Usage example: Given a .fna file, obtain the proteins of each virus with prodigal, then perform a hmmsearch against the given hmms (VPFs) file to obtain a classification. This requires a working installation of HMMER (version 3.2+) and Prodigal (version 2.6.X). Both should be either available in your $PATH or specified using the --hmmer-prefix and the --prodigal flags.

stack exec -- vpf-class --data-index ../data/index.yaml -i ../data/test.fna -o test-classified

This will output a directory with a .tsv file for each specified classification level in the index.yaml file. Using the provided files, one thus obtains:

  • test-classified/baltimore.tsv
  • test-classified/family.tsv
  • test-classified/genus.tsv
  • test-classified/host_domain.tsv
  • test-classified/host_family.tsv
  • test-classified/host_genus.tsv

Please read to the end to find out where to obtain all the required data files.
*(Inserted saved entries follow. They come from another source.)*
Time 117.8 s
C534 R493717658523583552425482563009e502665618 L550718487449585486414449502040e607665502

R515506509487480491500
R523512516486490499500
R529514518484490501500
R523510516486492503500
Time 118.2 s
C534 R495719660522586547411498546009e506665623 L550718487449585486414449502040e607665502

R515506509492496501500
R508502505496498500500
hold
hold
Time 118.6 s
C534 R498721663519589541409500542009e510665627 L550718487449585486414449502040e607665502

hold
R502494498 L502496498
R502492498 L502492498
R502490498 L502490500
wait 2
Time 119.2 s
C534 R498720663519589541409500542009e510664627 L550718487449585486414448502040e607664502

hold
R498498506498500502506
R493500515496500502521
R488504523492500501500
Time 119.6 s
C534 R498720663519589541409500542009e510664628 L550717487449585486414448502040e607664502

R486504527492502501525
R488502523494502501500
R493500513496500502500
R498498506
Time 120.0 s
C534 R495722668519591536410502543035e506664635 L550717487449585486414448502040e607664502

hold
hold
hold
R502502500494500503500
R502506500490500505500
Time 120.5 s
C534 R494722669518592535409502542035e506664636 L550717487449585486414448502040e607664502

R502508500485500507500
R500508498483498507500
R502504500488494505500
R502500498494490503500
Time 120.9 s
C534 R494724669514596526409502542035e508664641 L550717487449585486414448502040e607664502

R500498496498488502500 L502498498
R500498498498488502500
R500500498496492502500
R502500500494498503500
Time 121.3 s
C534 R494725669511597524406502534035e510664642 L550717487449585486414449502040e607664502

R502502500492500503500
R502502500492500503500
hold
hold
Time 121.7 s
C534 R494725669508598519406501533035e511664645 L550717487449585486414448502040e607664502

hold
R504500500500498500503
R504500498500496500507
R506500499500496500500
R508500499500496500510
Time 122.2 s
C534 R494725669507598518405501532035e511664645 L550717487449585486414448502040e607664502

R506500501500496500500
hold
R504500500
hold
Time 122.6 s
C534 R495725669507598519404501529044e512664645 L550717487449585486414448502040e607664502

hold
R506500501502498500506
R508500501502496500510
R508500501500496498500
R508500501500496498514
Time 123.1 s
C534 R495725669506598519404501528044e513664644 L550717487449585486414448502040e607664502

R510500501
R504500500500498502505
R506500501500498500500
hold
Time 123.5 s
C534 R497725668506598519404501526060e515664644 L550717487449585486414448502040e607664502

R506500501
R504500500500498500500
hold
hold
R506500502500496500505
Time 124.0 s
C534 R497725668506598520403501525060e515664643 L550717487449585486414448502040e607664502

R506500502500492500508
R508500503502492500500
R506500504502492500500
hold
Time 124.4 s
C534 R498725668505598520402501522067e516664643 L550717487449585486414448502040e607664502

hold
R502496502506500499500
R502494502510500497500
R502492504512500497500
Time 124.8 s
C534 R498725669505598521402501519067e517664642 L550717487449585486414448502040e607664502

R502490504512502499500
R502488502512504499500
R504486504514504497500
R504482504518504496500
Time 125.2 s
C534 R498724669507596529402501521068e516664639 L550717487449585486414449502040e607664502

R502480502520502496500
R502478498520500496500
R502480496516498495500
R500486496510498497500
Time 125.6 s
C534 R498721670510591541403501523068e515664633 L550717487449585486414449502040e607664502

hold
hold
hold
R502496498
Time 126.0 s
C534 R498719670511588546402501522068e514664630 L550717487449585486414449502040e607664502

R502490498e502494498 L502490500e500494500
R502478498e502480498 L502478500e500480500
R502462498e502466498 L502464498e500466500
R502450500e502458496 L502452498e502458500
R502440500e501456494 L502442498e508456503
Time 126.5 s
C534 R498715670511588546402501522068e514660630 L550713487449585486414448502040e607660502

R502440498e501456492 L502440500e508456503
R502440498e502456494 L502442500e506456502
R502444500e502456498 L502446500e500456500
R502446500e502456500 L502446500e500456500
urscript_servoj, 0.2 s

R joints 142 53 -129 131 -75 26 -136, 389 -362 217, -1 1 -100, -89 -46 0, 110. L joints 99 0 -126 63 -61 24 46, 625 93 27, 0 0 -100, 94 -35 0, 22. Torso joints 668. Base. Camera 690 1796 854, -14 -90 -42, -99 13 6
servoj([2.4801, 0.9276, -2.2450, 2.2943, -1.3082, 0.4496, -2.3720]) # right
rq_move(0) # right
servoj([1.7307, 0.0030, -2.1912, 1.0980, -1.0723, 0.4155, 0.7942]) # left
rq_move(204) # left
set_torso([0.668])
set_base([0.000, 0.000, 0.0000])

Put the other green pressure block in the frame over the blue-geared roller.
The --data-files option may be skipped if the VPF_CLASS_DATA_INDEX environment variable is set to the path of index.yaml.

Concurrency options can be specified with --workers (number of parallel workers running prodigal or hmmsearch) and --chunk-size (max number of genomes for each prodigal/hmmsearch process).

Installation

Method 1: Docker

We now provide a pre-configured docker image which contains all the required dependencies and automatically downloads supplementary data. See the detailed instructions here.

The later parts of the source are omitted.